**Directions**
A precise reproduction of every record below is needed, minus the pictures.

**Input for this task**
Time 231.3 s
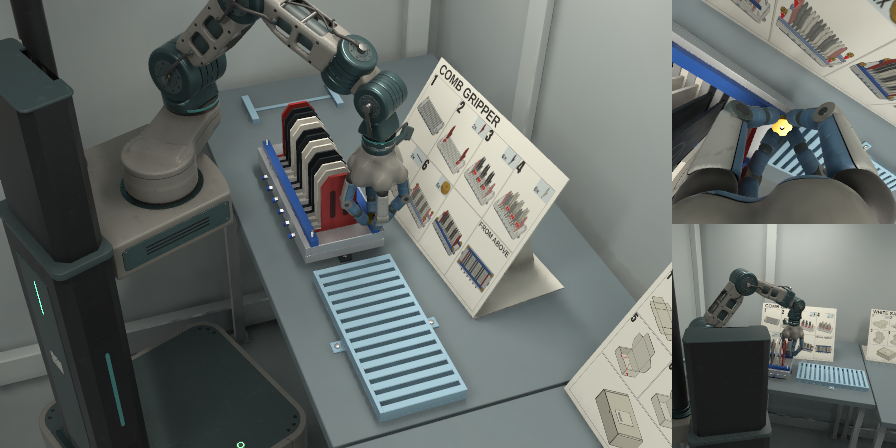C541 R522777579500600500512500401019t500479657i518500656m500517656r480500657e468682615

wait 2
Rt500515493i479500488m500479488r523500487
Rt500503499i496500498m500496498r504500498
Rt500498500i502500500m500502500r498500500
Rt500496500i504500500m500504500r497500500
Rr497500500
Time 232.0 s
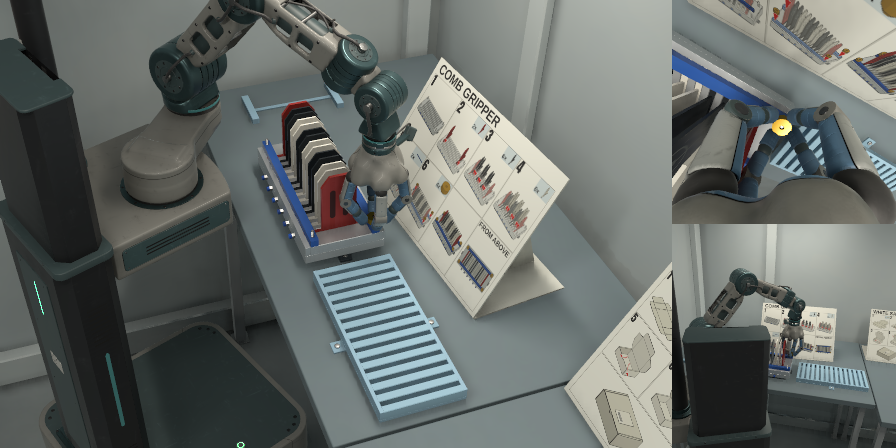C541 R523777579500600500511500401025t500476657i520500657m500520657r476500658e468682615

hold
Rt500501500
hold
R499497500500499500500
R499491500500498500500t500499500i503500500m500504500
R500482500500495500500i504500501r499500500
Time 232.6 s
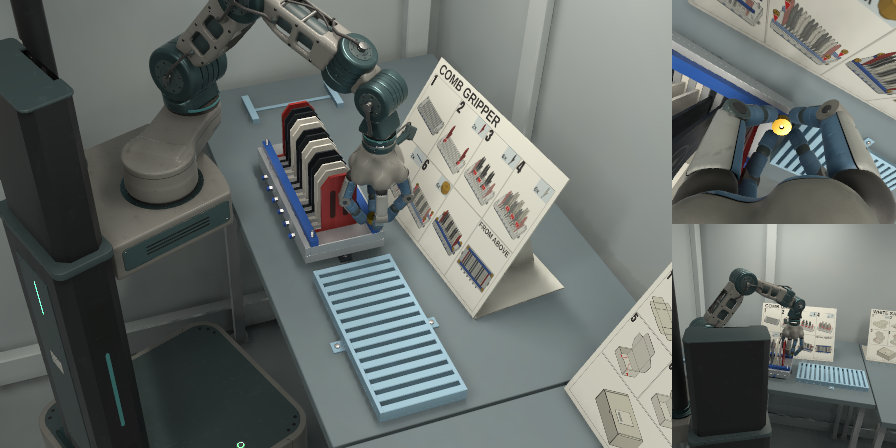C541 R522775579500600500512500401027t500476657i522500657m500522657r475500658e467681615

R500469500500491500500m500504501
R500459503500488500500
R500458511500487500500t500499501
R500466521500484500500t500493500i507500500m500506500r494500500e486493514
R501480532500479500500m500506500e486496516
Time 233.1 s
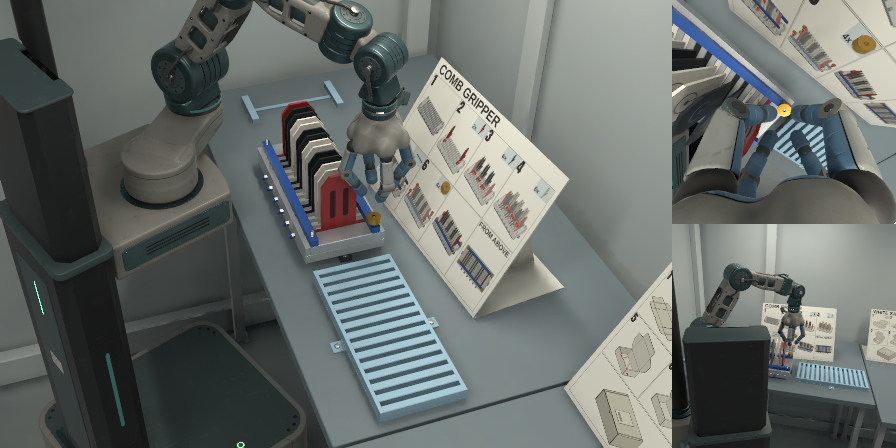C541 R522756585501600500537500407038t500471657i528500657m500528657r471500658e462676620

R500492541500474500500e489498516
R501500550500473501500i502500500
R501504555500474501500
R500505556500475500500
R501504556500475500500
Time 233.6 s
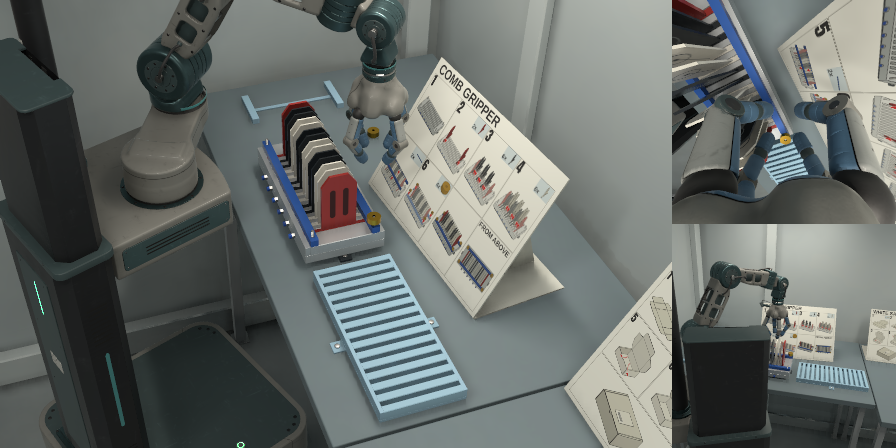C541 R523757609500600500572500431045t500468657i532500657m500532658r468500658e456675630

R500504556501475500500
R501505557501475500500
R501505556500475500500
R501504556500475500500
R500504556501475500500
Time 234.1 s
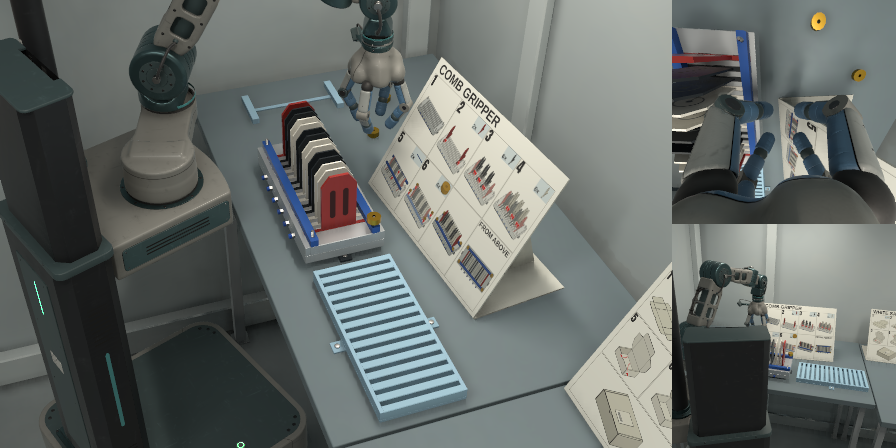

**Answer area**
Time 231.3 s
C541 R522777579500600500512500401019t500479657i518500656m500517656r480500657e468682615

wait 2
Rt500515493i479500488m500479488r523500487
Rt500503499i496500498m500496498r504500498
Rt500498500i502500500m500502500r498500500
Rt500496500i504500500m500504500r497500500
Rr497500500
Time 232.0 s
C541 R523777579500600500511500401025t500476657i520500657m500520657r476500658e468682615

hold
Rt500501500
hold
R499497500500499500500
R499491500500498500500t500499500i503500500m500504500
R500482500500495500500i504500501r499500500
Time 232.6 s
C541 R522775579500600500512500401027t500476657i522500657m500522657r475500658e467681615

R500469500500491500500m500504501
R500459503500488500500
R500458511500487500500t500499501
R500466521500484500500t500493500i507500500m500506500r494500500e486493514
R501480532500479500500m500506500e486496516
Time 233.1 s
C541 R522756585501600500537500407038t500471657i528500657m500528657r471500658e462676620

R500492541500474500500e489498516
R501500550500473501500i502500500
R501504555500474501500
R500505556500475500500
R501504556500475500500
Time 233.6 s
C541 R523757609500600500572500431045t500468657i532500657m500532658r468500658e456675630

R500504556501475500500
R501505557501475500500
R501505556500475500500
R501504556500475500500
R500504556501475500500
Time 234.1 s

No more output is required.